Netaid.org, a nonprofit organization created through a partnership between Cisco Systems and the United Nations Development Programme, works to help end extreme poverty by using the power of the Internet to promote development and change the way people help each other.
To raise awareness of the plight of expectant mothers and their newborns, TIME Magazine and CNN will document the situation in Rwanda with in-depth stories appearing in the April 17th edition of TIME Magazine (on newsstands April 10th) and on Sunday, April 9th on CNN's "CNN & TIME" at 9:00 p.m. (ET). TIME's story will include photographs by acclaimed photographer James Nactwey who is noted for chronicling life in some of the most chaotic spots in the world including Bosnia, Northern Ireland, and Nicaragua.

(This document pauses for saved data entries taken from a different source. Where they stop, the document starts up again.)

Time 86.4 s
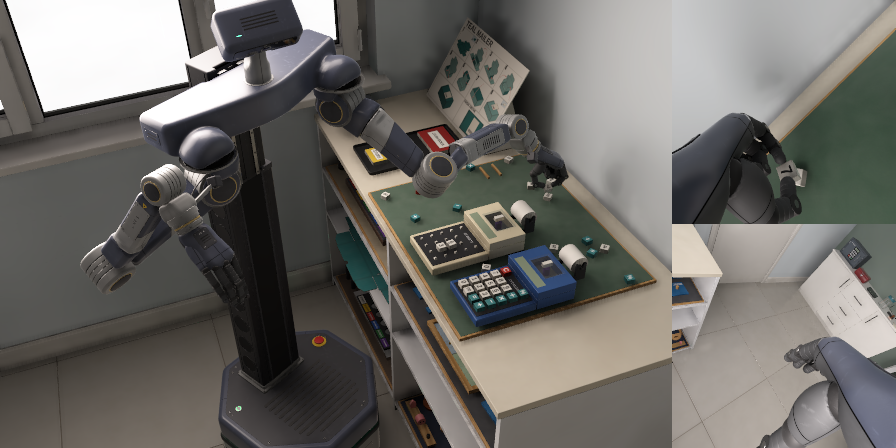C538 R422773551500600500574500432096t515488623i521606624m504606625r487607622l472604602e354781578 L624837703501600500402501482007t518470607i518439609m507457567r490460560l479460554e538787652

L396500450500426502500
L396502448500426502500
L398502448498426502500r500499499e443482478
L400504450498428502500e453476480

CNN and TIME also will provide links to www.netaid.org on their respective web sites at www.cnn.com and www.time.com. Time.com will also feature the award-winning photographs of Nactwey in an interactive photo essay.
"The IRC has conducted extensive training programs for traditional birth attendants and health care workers in Rwanda and they have an urgent need for supplies," said Reynold Levy, IRC president. "We're grateful to TIME and Netaid.org for calling the world's attention to the health needs of Rwanda's vulnerable mothers and infants."

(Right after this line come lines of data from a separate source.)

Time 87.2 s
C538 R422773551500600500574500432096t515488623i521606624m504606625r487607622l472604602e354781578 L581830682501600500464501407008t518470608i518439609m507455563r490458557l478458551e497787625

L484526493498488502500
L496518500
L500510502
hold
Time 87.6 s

For more information about the International Rescue Committee and its programs, log on to www.intrescom.org.
The IRC will make the Mother & Baby Survival kits available to mothers in Rwanda on an on-going basis. In order to create a sustainable program that will reduce deaths from pregnancy and childbirth in Rwanda, a local funding cycle will be implemented. Expectant mothers will pay $0.75 for each Basic Newborn kit, which includes a $0.25 labor charge for the birth attendants who assemble the kits and $0.50 towards future purchases of equipment and supplies. The IRC will purchase all materials for the donated kits and distribute them to mothers and health clinics in Rwanda.
TIME initiated the project after running a series of stories that encouraged people to get involved and contribute to relief efforts. A story and photo essay on the civil war in Sierra Leone and the resulting human tragedy ran last year in TIME's September 13th issue. The article encouraged readers to contribute to a relief fund set up by the IRC and approximately $100,000 was raised as a result. TIME also ran a story in its December 13th issue on AIDS orphans in Africa that encouraged people to give to UNICEF. When Hurricane Mitch hit Central America, TIME published an article in its November 16th 1998 issue that listed a number of organizations people could contact to help.

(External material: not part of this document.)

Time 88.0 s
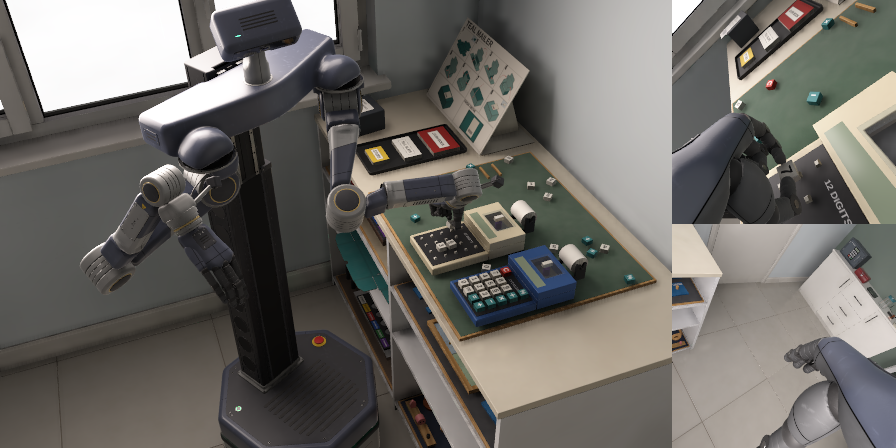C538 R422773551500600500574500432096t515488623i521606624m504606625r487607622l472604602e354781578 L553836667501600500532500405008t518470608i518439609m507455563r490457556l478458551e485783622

In addition to supporting on-line donations for the Mother & Baby Survival project, www.netaid.org also features new capabilities that give people more ways to get involved via the Internet. Available today at www.netaid.org is a directory of Netaid.org partner Non-governmental Organizations and a new Online Volunteer program where people can join humanitarian causes via the Internet by donating needed skills such as on-line tutoring, language translation and computer programming.